EXCLUSIVE: After directing the steamy, sexy hits Flashdance, 9 1/2 Weeks, Fatal Attraction, Indecent Proposal, and Lolita, Adrian Lyne has found nothing to get excited about since 2002′s Unfaithful. Finally, he has found a project that has him hot and bothered. Lyne last night closed a deal to direct Deep Water, a Zach Helm-scripted adaptation of the classic thriller novel by Patricia Highsmith, the late author of Strangers On A Train and The Talented Mr. Ripley. Lyne is making the film with Fox 2000's Elizabeth Gabler, with whom he teamed on Unfaithful, the study of infidelity that starred Richard Gere, Diane Lane, and Olivier Martinez. Deep Water will be mounted as a co-production between Film Rites and Film 360.

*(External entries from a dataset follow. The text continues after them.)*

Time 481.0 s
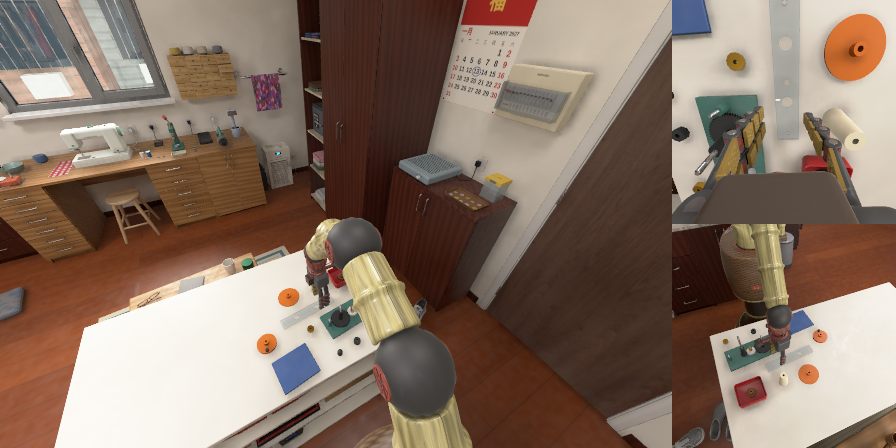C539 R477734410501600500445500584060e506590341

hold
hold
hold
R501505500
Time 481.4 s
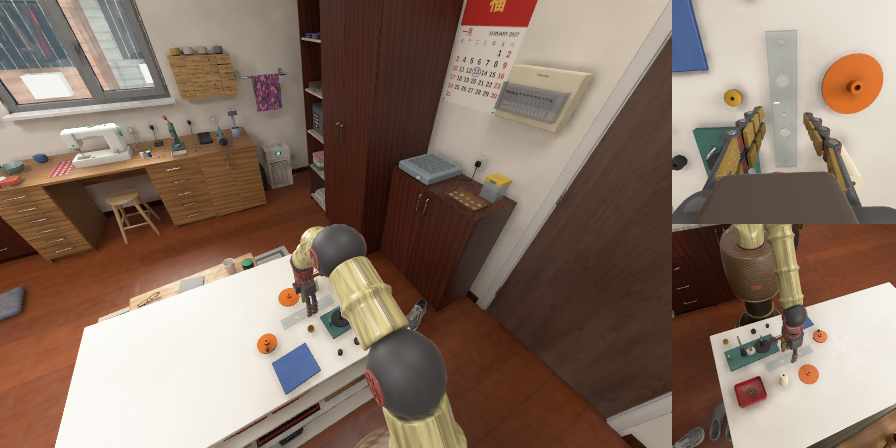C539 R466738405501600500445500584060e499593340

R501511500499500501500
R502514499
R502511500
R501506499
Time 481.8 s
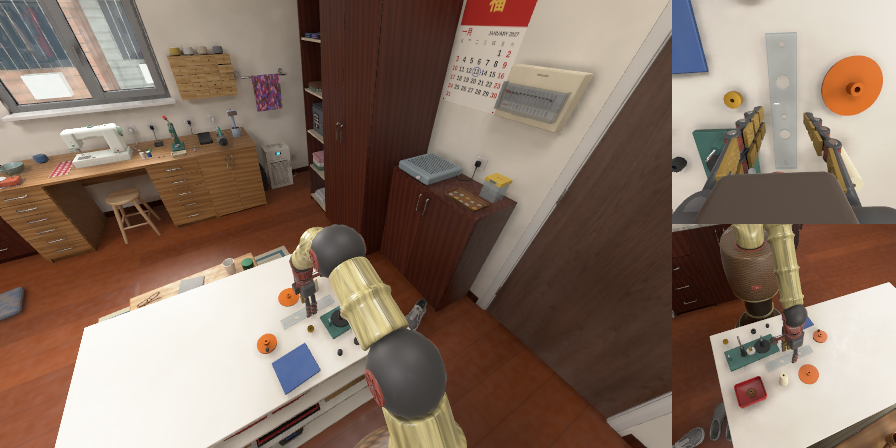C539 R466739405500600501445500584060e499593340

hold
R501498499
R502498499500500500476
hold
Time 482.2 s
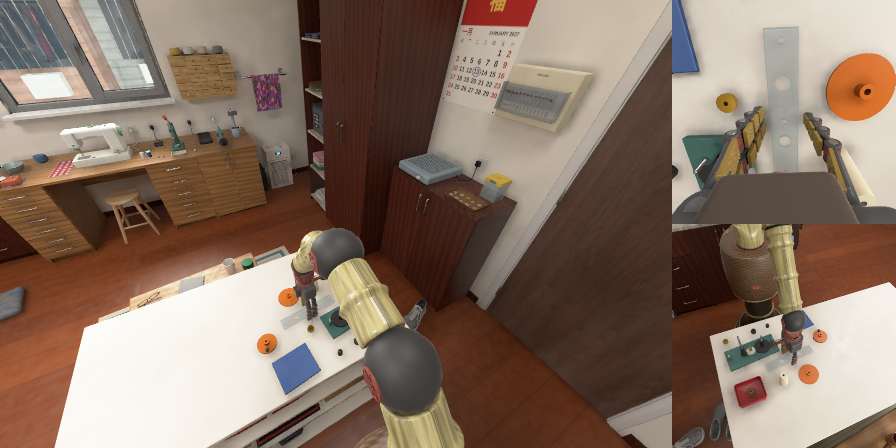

The contemporized Deep Water tells the story of Vic and Melinda, an attractive young married couple whose mind games with each other take a twisted turn when people around them start turning up dead. There is already a conversation with a big star, and if it pans, scheduling will dictate start of production. This project is a long time coming: Ben Forkner, who with Film 360 cohort Guymon Casady is producing alongside Fox-based Film Rites' Garrett Basch and Steve Zaillian, went to Zurich eight years ago to court the Highsmith estate, and came away with rights from the iconic author's family. They and Film Rites have been working on it ever since and finally got a script they liked from Helm, who scripted Stranger Than Fiction and wrote-directed Mr. Magorium's Wonder Emporium. Lyne is repped by WME's Robert Newman.
"Don't think about making art, just get it done. Let everyone else decide if it's good or bad, whether they love it or hate it. While they are deciding, make even more art." - Andy Warhol


Skeleton FilmWorks

WorldForgot

The Profound Schlock of Adrian Lyne's 'Jacob's Ladder' by Mani Lazic

QuoteJacob's Ladder, however, is not an erotic thriller. The bodies here are foreign, repulsive, and perhaps not even human—allowing Lyne to take his fascination with flesh further into morbid territory. For what Jacob first takes as a trick of the light and a sign of fatigue on the subway soon returns and becomes too tangible to be dismissed: Creatures and physical deformities keep appearing around him. A nurse seems to have a strange growth on her head; at a party, he finds what looks like a rotting cow skull in the fridge; and although all these disturbing things appear furtively at first, they progressively take up more and more physical space. There seems to be no way for Jacob to be the only person experiencing visions, and yet no one else appears to notice them. Later, Jacob joins Jezzie on the dance floor and catches a glimpse of a couple making out intensely on a couch. After some awkward dancing, Jacob moves away and lets Jezzie dance with another man. Looking over at the couple kissing again, they seem to be going way too far for such a public setting. While the funky music of the party keeps playing, Lyne begins to emphasize the closeness of the bodies around Jacob and presents him in tight close-ups. Returning toward Jezzie, he sees that the stranger dancing behind her is turning into a winged, Lovecraftian creature, wrapping itself around Jezzie as she gesticulates more and more aggressively and ecstatically, taking off her skirt as it feels her up with a set of tentacles. Lyne uses all the visual elements at his disposition to make the violence of the scene ever more palpable: the sweat on Jezzie's face reflects the flashing party lights, the darkness keeps Jacob (and the spectator) peering at her despite his repulsion to try to understand what he is seeing, and fast cutting heightens the tension. Finally, further pushing the reference to the similar intercourse between a woman and a disgusting creature in Andrzej Zulawski's 1981 film Possession, Lyne takes the scene to a crisis point: The monster seems to impale Jezzie with some sort of gigantic fang, which sends Jacob into a full-blown panic attack. From the beginning of the scene, sex and horror are intermingled. Lyne makes the vulnerability of desire dangerous, an opening into the ghastliest turn of events. In several sequences, Jacob's Ladder is an erotic horror film.